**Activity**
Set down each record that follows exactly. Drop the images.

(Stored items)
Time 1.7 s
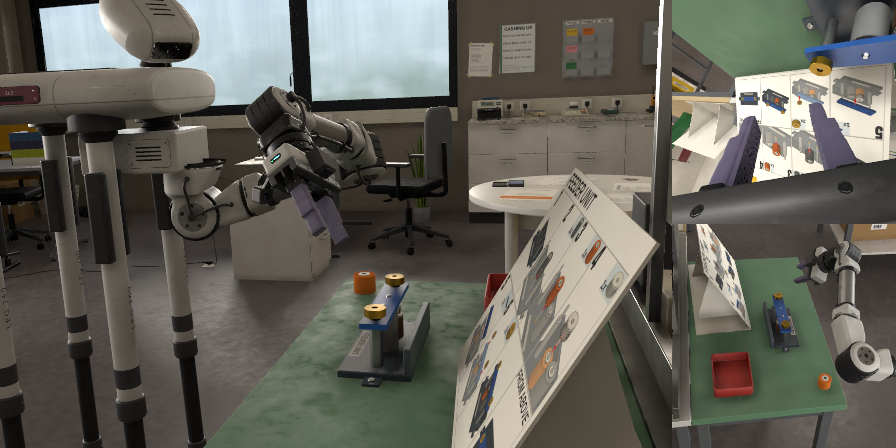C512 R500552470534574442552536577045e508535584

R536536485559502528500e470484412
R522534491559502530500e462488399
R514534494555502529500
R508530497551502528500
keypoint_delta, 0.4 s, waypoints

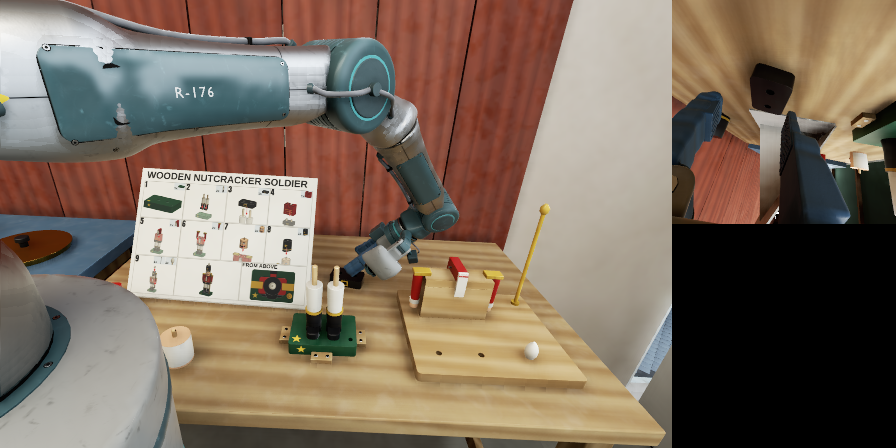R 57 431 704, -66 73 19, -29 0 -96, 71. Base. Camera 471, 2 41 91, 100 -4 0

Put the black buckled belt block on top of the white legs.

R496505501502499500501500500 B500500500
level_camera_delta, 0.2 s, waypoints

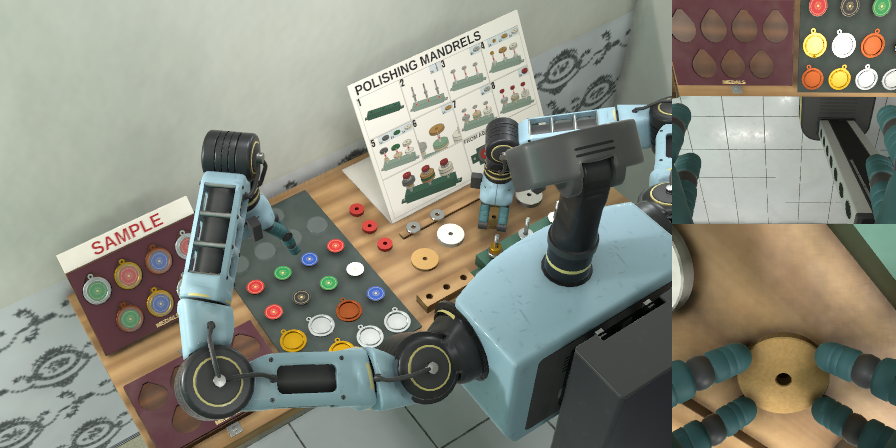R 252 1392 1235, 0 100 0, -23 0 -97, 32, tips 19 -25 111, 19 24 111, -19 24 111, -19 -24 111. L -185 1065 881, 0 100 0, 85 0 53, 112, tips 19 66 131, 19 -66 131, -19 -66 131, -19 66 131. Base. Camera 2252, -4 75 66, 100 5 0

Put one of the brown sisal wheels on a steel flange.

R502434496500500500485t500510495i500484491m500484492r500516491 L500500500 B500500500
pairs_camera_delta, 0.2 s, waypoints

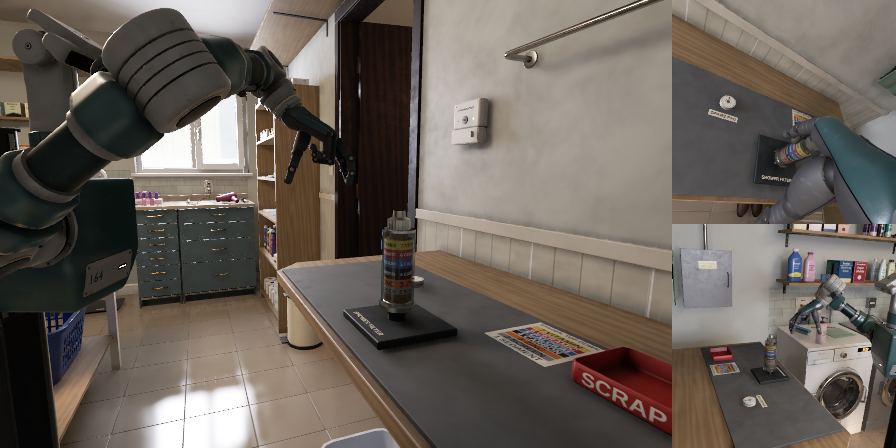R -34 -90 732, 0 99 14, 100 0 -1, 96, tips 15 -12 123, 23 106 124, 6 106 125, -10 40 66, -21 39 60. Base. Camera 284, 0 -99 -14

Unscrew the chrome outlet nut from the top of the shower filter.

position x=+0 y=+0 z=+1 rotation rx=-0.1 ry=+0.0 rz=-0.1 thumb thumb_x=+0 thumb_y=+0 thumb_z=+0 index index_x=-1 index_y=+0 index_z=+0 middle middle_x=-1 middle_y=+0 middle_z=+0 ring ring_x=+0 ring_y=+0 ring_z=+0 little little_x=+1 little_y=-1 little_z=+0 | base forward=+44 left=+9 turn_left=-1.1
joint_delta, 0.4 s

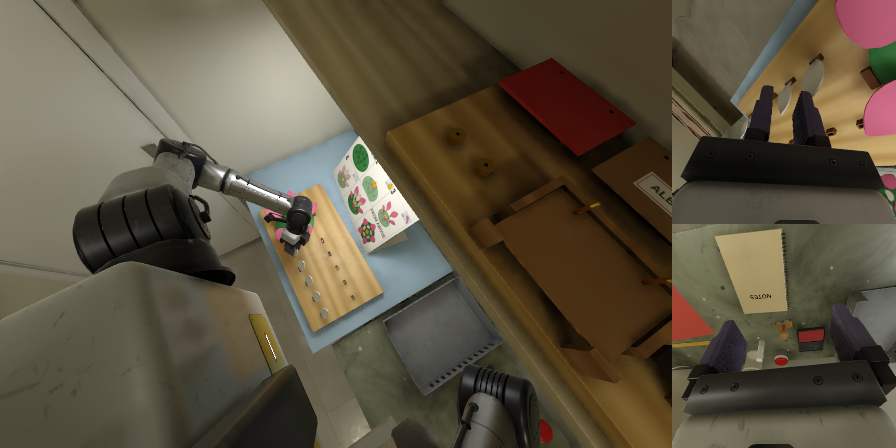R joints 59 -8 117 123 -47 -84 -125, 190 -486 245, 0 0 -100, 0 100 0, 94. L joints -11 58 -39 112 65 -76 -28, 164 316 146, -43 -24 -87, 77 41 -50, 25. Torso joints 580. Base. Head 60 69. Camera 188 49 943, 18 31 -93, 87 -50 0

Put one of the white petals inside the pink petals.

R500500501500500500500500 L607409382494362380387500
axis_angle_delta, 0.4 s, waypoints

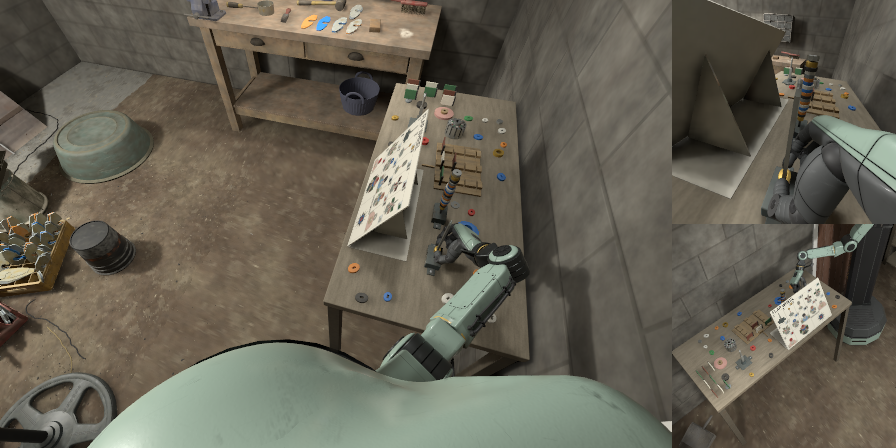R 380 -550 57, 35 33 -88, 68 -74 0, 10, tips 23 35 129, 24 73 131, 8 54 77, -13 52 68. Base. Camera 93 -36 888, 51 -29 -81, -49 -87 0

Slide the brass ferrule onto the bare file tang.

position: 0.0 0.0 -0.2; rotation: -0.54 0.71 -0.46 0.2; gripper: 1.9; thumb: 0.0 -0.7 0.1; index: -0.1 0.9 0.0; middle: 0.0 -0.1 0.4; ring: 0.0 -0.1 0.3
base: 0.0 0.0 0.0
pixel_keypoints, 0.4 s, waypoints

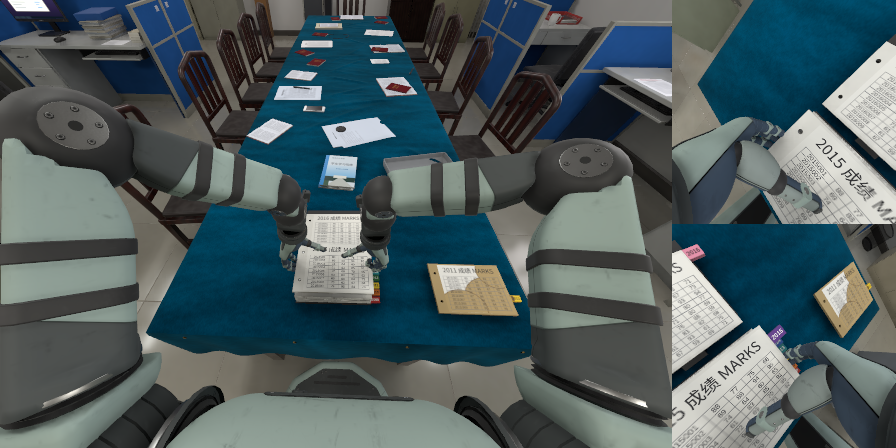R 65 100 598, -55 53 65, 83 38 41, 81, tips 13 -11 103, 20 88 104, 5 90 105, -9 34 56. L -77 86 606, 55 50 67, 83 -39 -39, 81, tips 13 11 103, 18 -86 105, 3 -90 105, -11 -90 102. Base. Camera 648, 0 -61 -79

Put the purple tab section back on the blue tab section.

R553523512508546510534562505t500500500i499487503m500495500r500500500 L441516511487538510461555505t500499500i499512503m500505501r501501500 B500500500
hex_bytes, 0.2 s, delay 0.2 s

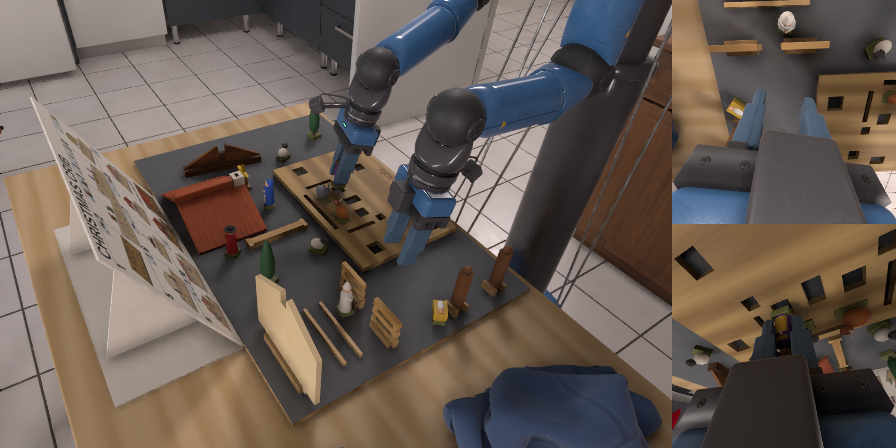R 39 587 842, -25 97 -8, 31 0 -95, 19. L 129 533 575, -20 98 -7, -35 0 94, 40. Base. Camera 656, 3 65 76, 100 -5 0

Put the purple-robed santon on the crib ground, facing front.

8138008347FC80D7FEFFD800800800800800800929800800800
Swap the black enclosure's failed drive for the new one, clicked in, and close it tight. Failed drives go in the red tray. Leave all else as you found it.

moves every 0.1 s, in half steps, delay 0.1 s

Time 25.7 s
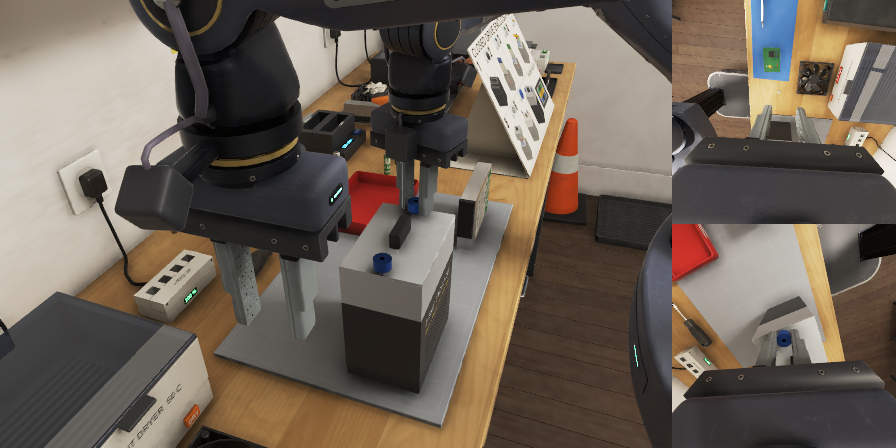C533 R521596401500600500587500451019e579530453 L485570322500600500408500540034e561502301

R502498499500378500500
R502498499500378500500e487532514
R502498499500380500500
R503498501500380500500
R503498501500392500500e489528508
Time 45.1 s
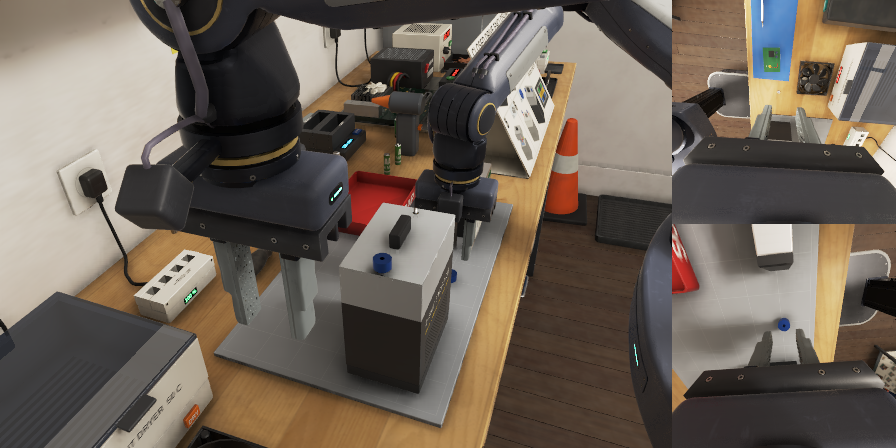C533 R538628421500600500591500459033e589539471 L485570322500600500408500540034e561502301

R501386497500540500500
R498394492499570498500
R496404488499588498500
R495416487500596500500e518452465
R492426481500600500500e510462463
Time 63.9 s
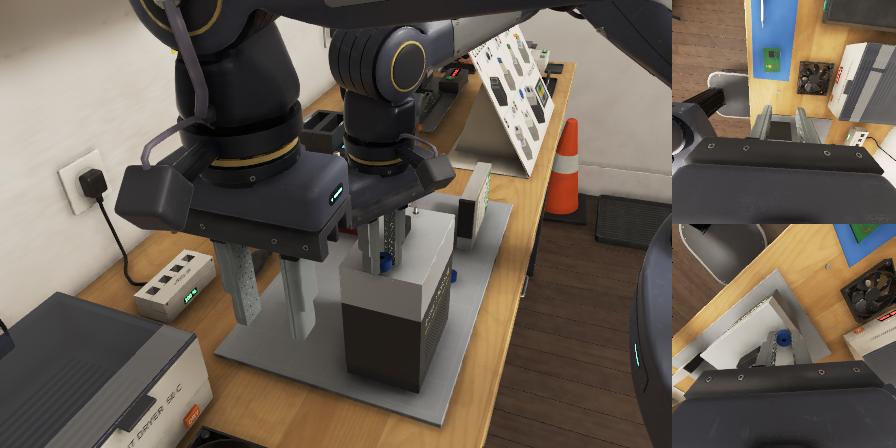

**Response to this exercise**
Time 1.7 s
C512 R500552470534574442552536577045e508535584

R536536485559502528500e470484412
R522534491559502530500e462488399
R514534494555502529500
R508530497551502528500
keypoint_delta, 0.4 s, waypoints

R 57 431 704, -66 73 19, -29 0 -96, 71. Base. Camera 471, 2 41 91, 100 -4 0

Put the black buckled belt block on top of the white legs.

R496505501502499500501500500 B500500500
level_camera_delta, 0.2 s, waypoints

R 252 1392 1235, 0 100 0, -23 0 -97, 32, tips 19 -25 111, 19 24 111, -19 24 111, -19 -24 111. L -185 1065 881, 0 100 0, 85 0 53, 112, tips 19 66 131, 19 -66 131, -19 -66 131, -19 66 131. Base. Camera 2252, -4 75 66, 100 5 0

Put one of the brown sisal wheels on a steel flange.

R502434496500500500485t500510495i500484491m500484492r500516491 L500500500 B500500500
pairs_camera_delta, 0.2 s, waypoints

R -34 -90 732, 0 99 14, 100 0 -1, 96, tips 15 -12 123, 23 106 124, 6 106 125, -10 40 66, -21 39 60. Base. Camera 284, 0 -99 -14

Unscrew the chrome outlet nut from the top of the shower filter.

position x=+0 y=+0 z=+1 rotation rx=-0.1 ry=+0.0 rz=-0.1 thumb thumb_x=+0 thumb_y=+0 thumb_z=+0 index index_x=-1 index_y=+0 index_z=+0 middle middle_x=-1 middle_y=+0 middle_z=+0 ring ring_x=+0 ring_y=+0 ring_z=+0 little little_x=+1 little_y=-1 little_z=+0 | base forward=+44 left=+9 turn_left=-1.1
joint_delta, 0.4 s

R joints 59 -8 117 123 -47 -84 -125, 190 -486 245, 0 0 -100, 0 100 0, 94. L joints -11 58 -39 112 65 -76 -28, 164 316 146, -43 -24 -87, 77 41 -50, 25. Torso joints 580. Base. Head 60 69. Camera 188 49 943, 18 31 -93, 87 -50 0

Put one of the white petals inside the pink petals.

R500500501500500500500500 L607409382494362380387500
axis_angle_delta, 0.4 s, waypoints

R 380 -550 57, 35 33 -88, 68 -74 0, 10, tips 23 35 129, 24 73 131, 8 54 77, -13 52 68. Base. Camera 93 -36 888, 51 -29 -81, -49 -87 0

Slide the brass ferrule onto the bare file tang.

position: 0.0 0.0 -0.2; rotation: -0.54 0.71 -0.46 0.2; gripper: 1.9; thumb: 0.0 -0.7 0.1; index: -0.1 0.9 0.0; middle: 0.0 -0.1 0.4; ring: 0.0 -0.1 0.3
base: 0.0 0.0 0.0
pixel_keypoints, 0.4 s, waypoints

R 65 100 598, -55 53 65, 83 38 41, 81, tips 13 -11 103, 20 88 104, 5 90 105, -9 34 56. L -77 86 606, 55 50 67, 83 -39 -39, 81, tips 13 11 103, 18 -86 105, 3 -90 105, -11 -90 102. Base. Camera 648, 0 -61 -79

Put the purple tab section back on the blue tab section.

R553523512508546510534562505t500500500i499487503m500495500r500500500 L441516511487538510461555505t500499500i499512503m500505501r501501500 B500500500
hex_bytes, 0.2 s, delay 0.2 s

R 39 587 842, -25 97 -8, 31 0 -95, 19. L 129 533 575, -20 98 -7, -35 0 94, 40. Base. Camera 656, 3 65 76, 100 -5 0

Put the purple-robed santon on the crib ground, facing front.

8138008347FC80D7FEFFD800800800800800800929800800800
Swap the black enclosure's failed drive for the new one, clicked in, and close it tight. Failed drives go in the red tray. Leave all else as you found it.

moves every 0.1 s, in half steps, delay 0.1 s

Time 25.7 s
C533 R521596401500600500587500451019e579530453 L485570322500600500408500540034e561502301

R502498499500378500500
R502498499500378500500e487532514
R502498499500380500500
R503498501500380500500
R503498501500392500500e489528508
Time 45.1 s
C533 R538628421500600500591500459033e589539471 L485570322500600500408500540034e561502301

R501386497500540500500
R498394492499570498500
R496404488499588498500
R495416487500596500500e518452465
R492426481500600500500e510462463
Time 63.9 s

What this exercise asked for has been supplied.